Nissan says their EV ‘Leaf’ could outsell the Prius

nissan leaf electric

But how? It’ll cost $25,000-33,000 and has a range of 100 miles. Here in southern California, for example, that’s just not enough. You can do 100 miles in a day running errands. This has always been a problem with EVs. The range is too short and the recharge time too long. While I hope we get lots of EVs on the road, somehow, some way, they will have to increase the range, or have parking lot recharging stations everywhere.

2 Comments

    • The new Volt, at least, extends its range with a gasoline-powered generator. A 300 mile range begins to compete with a small sedan– my Saturn SL1 will go 400 miles on a (11 gal) tank of gas. At least the Volt will get you to your errands and home again!

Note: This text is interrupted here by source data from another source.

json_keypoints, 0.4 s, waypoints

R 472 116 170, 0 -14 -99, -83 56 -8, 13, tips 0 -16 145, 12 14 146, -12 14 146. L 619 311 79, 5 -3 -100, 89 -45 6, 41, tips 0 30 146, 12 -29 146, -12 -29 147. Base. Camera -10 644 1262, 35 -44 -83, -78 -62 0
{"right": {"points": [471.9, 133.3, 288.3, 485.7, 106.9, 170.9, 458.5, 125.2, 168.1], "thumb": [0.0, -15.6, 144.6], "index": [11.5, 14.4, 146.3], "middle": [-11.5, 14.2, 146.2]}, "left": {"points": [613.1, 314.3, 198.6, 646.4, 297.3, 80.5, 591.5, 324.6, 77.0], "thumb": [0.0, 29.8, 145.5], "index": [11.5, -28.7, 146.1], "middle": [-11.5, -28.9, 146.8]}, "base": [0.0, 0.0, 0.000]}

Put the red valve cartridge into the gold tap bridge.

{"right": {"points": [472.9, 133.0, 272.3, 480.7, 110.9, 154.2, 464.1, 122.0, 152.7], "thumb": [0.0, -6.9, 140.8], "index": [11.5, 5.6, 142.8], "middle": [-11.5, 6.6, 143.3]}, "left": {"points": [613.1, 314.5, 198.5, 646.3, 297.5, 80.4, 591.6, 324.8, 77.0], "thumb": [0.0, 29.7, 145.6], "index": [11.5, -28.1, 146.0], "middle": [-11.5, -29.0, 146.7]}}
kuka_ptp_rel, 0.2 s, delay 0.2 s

Throw some second-generation solar panels on for daytime driving, and you could probably drive it across the West without stopping.

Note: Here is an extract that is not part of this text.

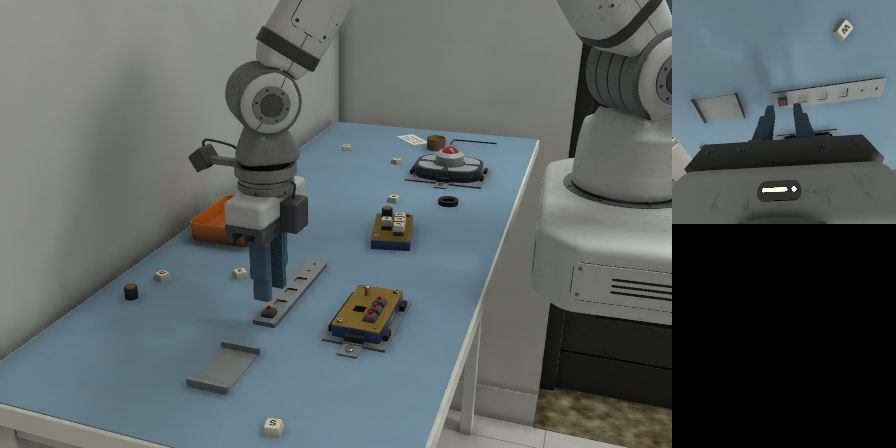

      The other side of the issue is that electricity today is not clean energy– it comes mostly from fossil fuel, especially coal. I haven’t seen efficiency statistics yet, but it’s hard to imagine that converting fossil fuel to heat, then to steam, then to motion, then to electricity, then back to motion, is any more effcient than turning fossil fuel directly into motion.

      Charitably assuming both methods are about 20% efficient, electric cars are as clean as our renewable electric generating capacity, currently around 13%. That’s still pretty dirty.